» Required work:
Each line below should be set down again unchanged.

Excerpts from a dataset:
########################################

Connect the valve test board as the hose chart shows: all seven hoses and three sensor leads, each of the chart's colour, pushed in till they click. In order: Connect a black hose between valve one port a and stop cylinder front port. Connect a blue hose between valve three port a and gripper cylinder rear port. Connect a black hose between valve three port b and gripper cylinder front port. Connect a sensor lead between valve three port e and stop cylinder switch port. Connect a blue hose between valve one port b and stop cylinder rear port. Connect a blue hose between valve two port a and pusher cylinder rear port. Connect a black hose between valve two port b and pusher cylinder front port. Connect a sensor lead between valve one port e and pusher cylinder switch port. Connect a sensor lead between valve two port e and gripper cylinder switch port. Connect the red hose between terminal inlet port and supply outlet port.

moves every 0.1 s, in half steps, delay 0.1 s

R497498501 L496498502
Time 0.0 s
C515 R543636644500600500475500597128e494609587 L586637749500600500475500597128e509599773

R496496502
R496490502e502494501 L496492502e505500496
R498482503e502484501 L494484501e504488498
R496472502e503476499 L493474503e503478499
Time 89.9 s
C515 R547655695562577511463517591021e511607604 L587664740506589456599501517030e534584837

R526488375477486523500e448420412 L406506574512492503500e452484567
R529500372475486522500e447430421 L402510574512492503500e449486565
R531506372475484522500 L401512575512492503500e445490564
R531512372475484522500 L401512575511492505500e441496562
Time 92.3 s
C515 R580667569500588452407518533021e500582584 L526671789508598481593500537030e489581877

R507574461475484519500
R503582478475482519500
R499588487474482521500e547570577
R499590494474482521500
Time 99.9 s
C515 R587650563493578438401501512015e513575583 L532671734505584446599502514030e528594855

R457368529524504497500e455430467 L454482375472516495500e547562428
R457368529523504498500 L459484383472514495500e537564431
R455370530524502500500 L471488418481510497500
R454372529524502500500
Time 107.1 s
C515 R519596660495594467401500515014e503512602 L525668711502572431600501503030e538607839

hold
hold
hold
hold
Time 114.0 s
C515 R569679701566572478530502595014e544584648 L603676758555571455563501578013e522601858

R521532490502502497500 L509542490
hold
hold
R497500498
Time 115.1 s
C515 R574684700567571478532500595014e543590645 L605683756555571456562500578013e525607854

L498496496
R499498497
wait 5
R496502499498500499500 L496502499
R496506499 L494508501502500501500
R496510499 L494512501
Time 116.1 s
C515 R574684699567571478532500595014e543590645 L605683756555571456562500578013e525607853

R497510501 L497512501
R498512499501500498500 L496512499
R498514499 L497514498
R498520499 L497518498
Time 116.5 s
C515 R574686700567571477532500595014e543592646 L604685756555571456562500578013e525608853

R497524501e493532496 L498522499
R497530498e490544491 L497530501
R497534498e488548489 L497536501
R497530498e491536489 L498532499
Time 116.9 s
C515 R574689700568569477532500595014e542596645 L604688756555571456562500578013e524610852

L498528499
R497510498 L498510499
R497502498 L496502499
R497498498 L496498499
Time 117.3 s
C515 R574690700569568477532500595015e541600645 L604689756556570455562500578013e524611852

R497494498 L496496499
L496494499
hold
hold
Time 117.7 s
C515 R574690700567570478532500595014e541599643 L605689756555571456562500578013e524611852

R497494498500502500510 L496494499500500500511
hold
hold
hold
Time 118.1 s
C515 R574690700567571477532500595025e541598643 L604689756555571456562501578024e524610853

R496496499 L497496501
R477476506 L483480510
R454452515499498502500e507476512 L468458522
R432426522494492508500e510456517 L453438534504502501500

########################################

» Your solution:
Connect the valve test board as the hose chart shows: all seven hoses and three sensor leads, each of the chart's colour, pushed in till they click. In order: Connect a black hose between valve one port a and stop cylinder front port. Connect a blue hose between valve three port a and gripper cylinder rear port. Connect a black hose between valve three port b and gripper cylinder front port. Connect a sensor lead between valve three port e and stop cylinder switch port. Connect a blue hose between valve one port b and stop cylinder rear port. Connect a blue hose between valve two port a and pusher cylinder rear port. Connect a black hose between valve two port b and pusher cylinder front port. Connect a sensor lead between valve one port e and pusher cylinder switch port. Connect a sensor lead between valve two port e and gripper cylinder switch port. Connect the red hose between terminal inlet port and supply outlet port.

moves every 0.1 s, in half steps, delay 0.1 s

R497498501 L496498502
Time 0.0 s
C515 R543636644500600500475500597128e494609587 L586637749500600500475500597128e509599773

R496496502
R496490502e502494501 L496492502e505500496
R498482503e502484501 L494484501e504488498
R496472502e503476499 L493474503e503478499
Time 89.9 s
C515 R547655695562577511463517591021e511607604 L587664740506589456599501517030e534584837

R526488375477486523500e448420412 L406506574512492503500e452484567
R529500372475486522500e447430421 L402510574512492503500e449486565
R531506372475484522500 L401512575512492503500e445490564
R531512372475484522500 L401512575511492505500e441496562
Time 92.3 s
C515 R580667569500588452407518533021e500582584 L526671789508598481593500537030e489581877

R507574461475484519500
R503582478475482519500
R499588487474482521500e547570577
R499590494474482521500
Time 99.9 s
C515 R587650563493578438401501512015e513575583 L532671734505584446599502514030e528594855

R457368529524504497500e455430467 L454482375472516495500e547562428
R457368529523504498500 L459484383472514495500e537564431
R455370530524502500500 L471488418481510497500
R454372529524502500500
Time 107.1 s
C515 R519596660495594467401500515014e503512602 L525668711502572431600501503030e538607839

hold
hold
hold
hold
Time 114.0 s
C515 R569679701566572478530502595014e544584648 L603676758555571455563501578013e522601858

R521532490502502497500 L509542490
hold
hold
R497500498
Time 115.1 s
C515 R574684700567571478532500595014e543590645 L605683756555571456562500578013e525607854

L498496496
R499498497
wait 5
R496502499498500499500 L496502499
R496506499 L494508501502500501500
R496510499 L494512501
Time 116.1 s
C515 R574684699567571478532500595014e543590645 L605683756555571456562500578013e525607853

R497510501 L497512501
R498512499501500498500 L496512499
R498514499 L497514498
R498520499 L497518498
Time 116.5 s
C515 R574686700567571477532500595014e543592646 L604685756555571456562500578013e525608853

R497524501e493532496 L498522499
R497530498e490544491 L497530501
R497534498e488548489 L497536501
R497530498e491536489 L498532499
Time 116.9 s
C515 R574689700568569477532500595014e542596645 L604688756555571456562500578013e524610852

L498528499
R497510498 L498510499
R497502498 L496502499
R497498498 L496498499
Time 117.3 s
C515 R574690700569568477532500595015e541600645 L604689756556570455562500578013e524611852

R497494498 L496496499
L496494499
hold
hold
Time 117.7 s
C515 R574690700567570478532500595014e541599643 L605689756555571456562500578013e524611852

R497494498500502500510 L496494499500500500511
hold
hold
hold
Time 118.1 s
C515 R574690700567571477532500595025e541598643 L604689756555571456562501578024e524610853

R496496499 L497496501
R477476506 L483480510
R454452515499498502500e507476512 L468458522
R432426522494492508500e510456517 L453438534504502501500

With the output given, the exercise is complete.